There’s a saying I love:
A finger pointing at the moon
is not the moon.
I would add, if you meet a finger
who thinks she’s the moon,
walk the other way.
And don’t expect
from the finger what you imagine
about the moon.
The finger spent a long time searching
before she looked up.
She’s marked by time and illness.
She lost interest in her cuticles
But if you meet a finger
pointing at the moon
be glad. Curl into her rough palm
and follow her gaze. Like her,
you are not the moon,
but moonlight brought you to her
and moonlight has blessed you both.
I wrote this poem in a moment of deep feeling and I want to share it here with some thoughts. The poem is a response to a comment made by a yoga teacher on a yoga teacher Facebook group page. The thread was discussing Yoga Alliance, a yoga teacher registering body, and whether or not the minimum 200-hour training is sufficient to equip people to teach.
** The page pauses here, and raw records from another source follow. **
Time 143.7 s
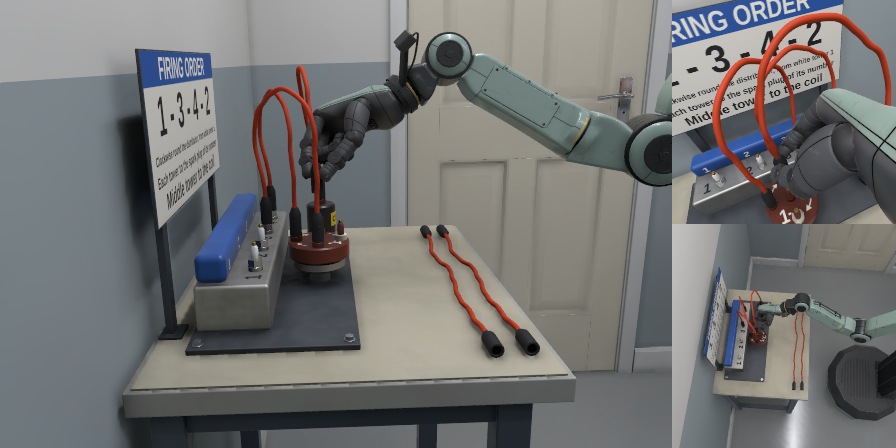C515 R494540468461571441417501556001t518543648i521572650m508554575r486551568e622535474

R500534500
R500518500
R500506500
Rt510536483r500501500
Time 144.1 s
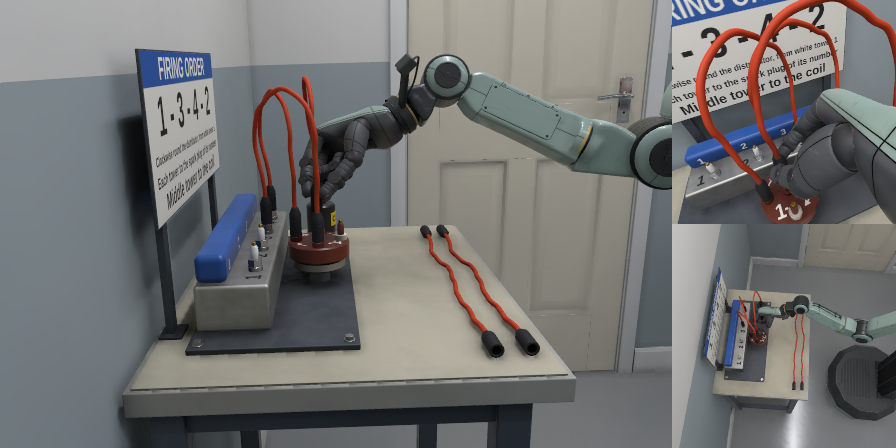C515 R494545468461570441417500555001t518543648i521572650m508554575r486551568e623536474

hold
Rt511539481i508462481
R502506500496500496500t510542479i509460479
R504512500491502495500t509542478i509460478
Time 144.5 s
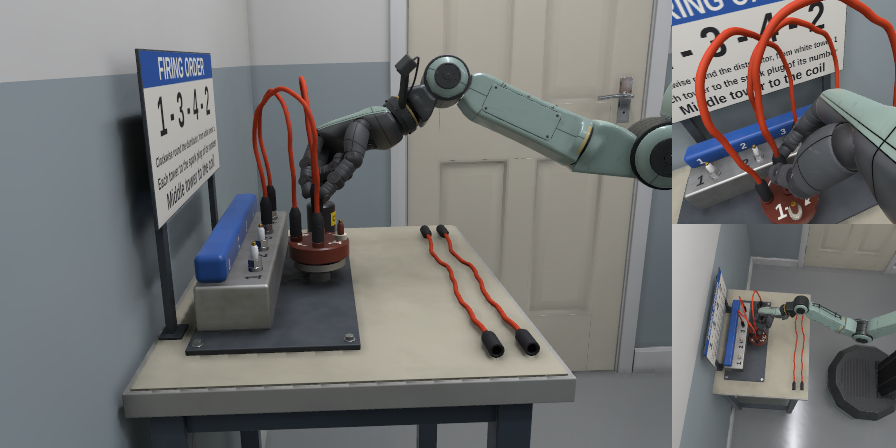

A generous paraphrase of her comment is that she knows of yoga teachers who medicate for mental health issues while teaching yoga practices meant to relieve these same issues. The implication of her comment was that yoga teachers should be using yoga to address their mental health challenges and not relying on medication, and that reliance on medication is evidence that they have not sufficiently mastered yoga and therefore shouldn’t be teaching.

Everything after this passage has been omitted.